Дождь барабанил по окнам.

Тренькнул звонок.

Он встал,

Снял трубку:

— Алло?! –

И вздрогнул,

И крикнул в неё: — Я ждал!

Вы где? На вокзале? Я буду!

Не слыша в ответ ничего,

Кричал он и верил,

Что чудо

Сбывается в жизни его.

Потом он бежал через ливень

Туда, где светился вокзал,

И, мокрый до нитки,

Счастливый,

Шептал, задыхаясь:

— Я ждал!..

А там, у большого вокзала,

В сырой непролазной ночи,

Она ещё трубку держала

И слышала, как он кричит.

Поодаль мужчина с вещами

Крутил её старенький зонт.

И вновь репродуктор вещал им,

Что поезд сейчас отойдёт.

И ждать было глупо чего-то.

Но было обидно и жаль,

Что тот, кто играл её зонтом,

Ни разу вот так не кричал.

В одном стихотворении – целая повесть о любви. И мурашки по коже при чтении. И не хочется здесь выискивать ни удачных метафор, ни ярких эпитетов, ни других художественно-изобразительных средств. Почти у каждого из нас была в жизни или безответная любовь, или расставание с любимой по глупости.

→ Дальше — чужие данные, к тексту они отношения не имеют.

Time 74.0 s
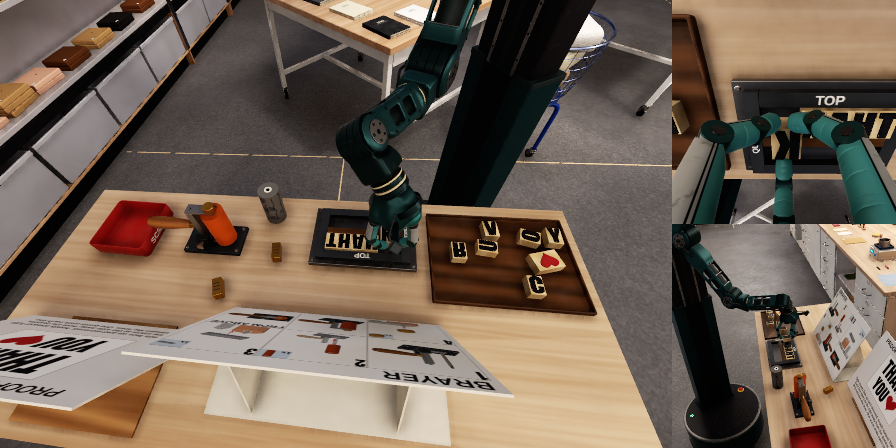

Со временем ко многим приходит  и осознание утраты чего-то необыкновенного, и жажда любой ценой вернуть утраченное. Но не всегда и не у всех это получается. Не получилось и у лирического героя стихотворения. И какую великолепную поэтическую находку мы увидели в стихотворении! Он – без зонта в ливень (то ли забыл в порыве, то ли у него его нет вовсе) и другой мужчина – «тот, кто играл её зонтом».

Элегия

Надрывается ветер заблудший,

Колобродит всю ночь в камыше.

И чем хуже погода, тем лучше

Почему-то теперь на душе.

Ничего, я с дороги не сбился

И совсем не знаком с ворожбой.

Я в счастливой рубахе родился

И снимал её только с тобой.

А теперь возле дома слепого

Я хожу, словно вор, без огня…

Хорошо, что ты любишь другого,

Как когда-то любила меня.

Хорошо, что без боли и страху

Ты мне машешь рукой на ходу,

Что мою голубую рубаху

Носит пугало в нашем саду.

Лирический герой встретил женщину, которую полюбил («Я в счастливой рубахе родился») и был ей предан («и снимал её только с тобой»). Теперь у неё другой мужчина, но лирический герой по-прежнему желает ей только добра и таких же светлых чувств, которые когда-то она испытывала к нему. И как у порядочных людей, расстались, но тепло друг к другу в душе не выветрилось. Чувства «выцвели», как старая рубаха, которую «носит пугало в нашем саду».

Видимо, это стихотворение – часть биографии поэта: с первой женой он разошёлся и жил с другой женщиной.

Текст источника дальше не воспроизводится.